Secure Shared Credentials

I’d like to announce the release of a new Haskell library named credentials, which allows you to securely share encrypted credentials (secrets) from within your Haskell applications. An administration CLI has also been released which allows you to manage the credentials or access them from non-Haskell applications.

If you just want to know how to use the library or CLI, skip ahead to the Usage section.

This work is based on credstash and was motivated by work with my previous colleagues at Fugue, as well as a desire for similar functionally directly embeddable as a library in Haskell.

Contents

Introduction

When deploying modern applications either on-premise or within a cloud environment such as AWS, you typically need access to a multitude of secrets such as database credentials, API keys for external third parties, or credentials for inter-service communication with our micro-service overlords.

One concrete example would be to retrieve a database connection URI such as postgresql://postgres.heroku.com/production?user=fred&password=secret when a web application server starts. Since this connection URI is the gateway to your data - it needs to be stored as securely as the data it protects.

The credentials library and the related credentials-cli are a simple and secure solution to this problem, designed to rely on a minimal number of external dependencies that are as close to operations-free as possible.

It uses Amazon’s Key Management Service (KMS) for master key management, performs all encryption locally, and then stores encryption parameters and metadata in DynamoDB to facilitate sharing and administration.

Some of the features of the library and CLI include:

What follows is a slightly whirlwind tour of the use of KMS, DynamoDB, and the actual encryption routines.

Key Management Service

Encryption and decryption of credentials use a master encryption key, which usually creates the additional problem of how to securely store and manage said key. When the key used to encrypt any number of credentials becomes compromised, all credentials themselves are also compromised.

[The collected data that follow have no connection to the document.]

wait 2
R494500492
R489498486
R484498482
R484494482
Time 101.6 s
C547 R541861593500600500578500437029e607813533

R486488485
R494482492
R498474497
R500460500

Secure administration and usage of the master keys is a difficult problem typically requiring a solution such as dedicated Hardware Security Modules (HSMs) to support features like revocation, renewal, and replacement.

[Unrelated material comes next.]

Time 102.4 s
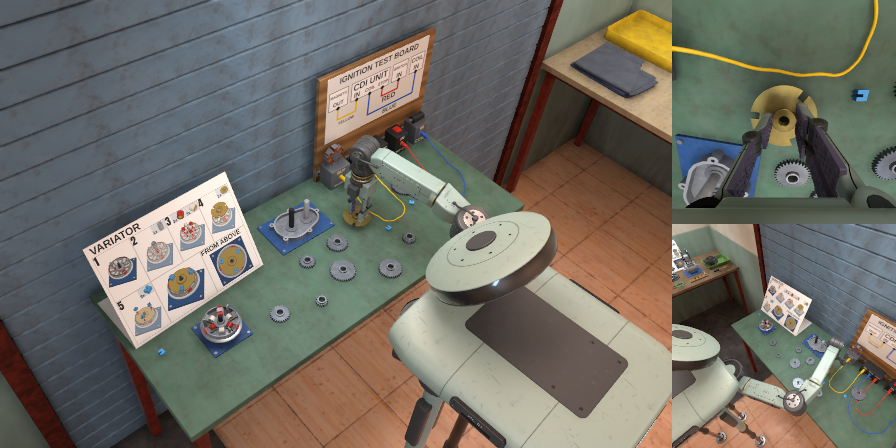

KMS provides a programmatic API resembling a remote HSM. It offers a number of useful features such as centralised key management, secure storage, key renewal and revocation, as well as auditing via CloudTrail. This means the master key we’ll use is stored in secure HSM-backed storage and never leaves the KMS service.

One basic model using the Encrypt and Decrypt API operations is similar to that of an HSM:

  1. You generate a master key via the API or developer console. This key, once generated is never accessible, and the address is only used as a parameter to additional API calls via an Amazon Resource Name (ARN) or alias you assign when creating the key.

  2. You send data to encrypt/decrypt to the API and say encrypt/decrypt this blob with the specified master key, and the resulting ciphertext or plaintext is returned.

This has two drawbacks. Firstly, your data is transmitted unencrypted to Amazon. Secondly, each API operation has a 4KB limit for the blob (plaintext or ciphertext) you transmit.

To avoid this, we’ll use a slightly different model based on the GenerateDataKey API operation:

  1. You generate a master key via the API or developer console. This key, once generated is never accessible, and the address is only used as a parameter to additional API calls via an Amazon Resource Name (ARN) or alias you assign when creating the key.
  2. Create a fresh data key using the GenerateDataKey API operation.
  3. Use the data key to encrypt your data locally.
  4. Use KMS to encrypt the data key with the specified master key. This is called key wrapping, and the encrypted data is now called a “wrapped key”.
  5. Store the encrypted data and the wrapped key.

For point 5 above, it’s important to point out the concept of “encraption” from Alex Schoof:

Note: this is not “encraption” (the practice of storing a key next to the data that it protects), because without access to the master key that wraps the data key, the data key is useless. It is an opaque blob.

To decrypt the data, we now:

  1. Retrieve the encrypted data and the wrapped key.
  2. Use KMS to decrypt the wrapped key, to obtain the data key.
  3. Use the data key to decrypt the encrypted data.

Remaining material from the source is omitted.